If you need to use that VM again in the near future, a possibile approach is creating the VM from a volume (see Creating Virtual Machines from Volumes). When you need to release the GPU, you can delete the VM but the disk will be preserved (assuming that you specified ‘No’ for Delete Volume on Instance Delete at VM creation time). When you need again to use a GPU, after having successfully reserved it, you can create another VM using this volume.

Warning

Since there are known issues using shelving with virtual machines with GPUs, we do NOT recommend to use this functionality for releasing GPUs.

8.6. Monitoring

Unfortunately it is not straightforward to see which GPUs are being used and which ones are available using the CloudVeneto Openstack dashboard.

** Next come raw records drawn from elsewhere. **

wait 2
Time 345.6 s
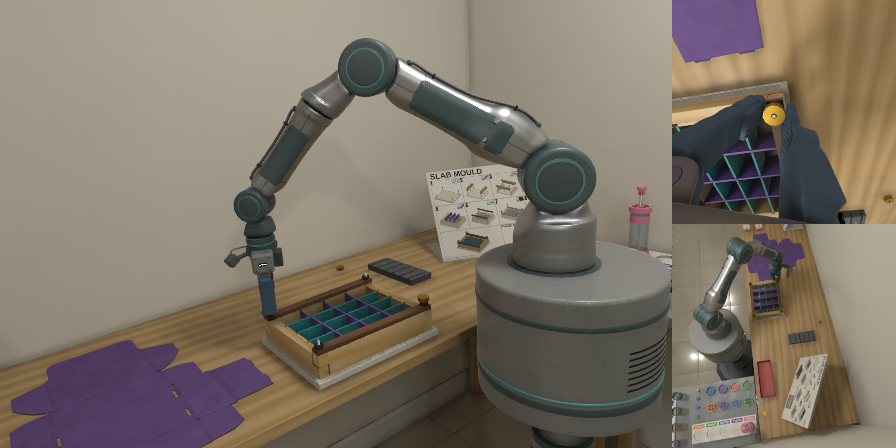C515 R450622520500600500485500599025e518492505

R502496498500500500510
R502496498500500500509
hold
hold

You can refer to this page for such information (please note that this page is updated every 30 minutes).

8.7. Policies

Please consider the following policies when using GPU instances:

GPU enabled flavors must be used only when a GPU is needed
Since there is a high request to use GPUs, please delete your instance as soon as you don’t need it anymore. This is because virtual machines, even if idle or in shutdown state, allocate resources (GPUs in particular) which therefore aren’t available to other users.
Once activated, your virtual instance is managed by you.
Before creating an instance using one or more GPUs, please register such allocation as explained here.
Instances for which there isn’t a reservation can be deleted by the Cloud administrators.
The projects HPC-Physics and CONVECS must be used only to instantiate virtual machines with GPUs.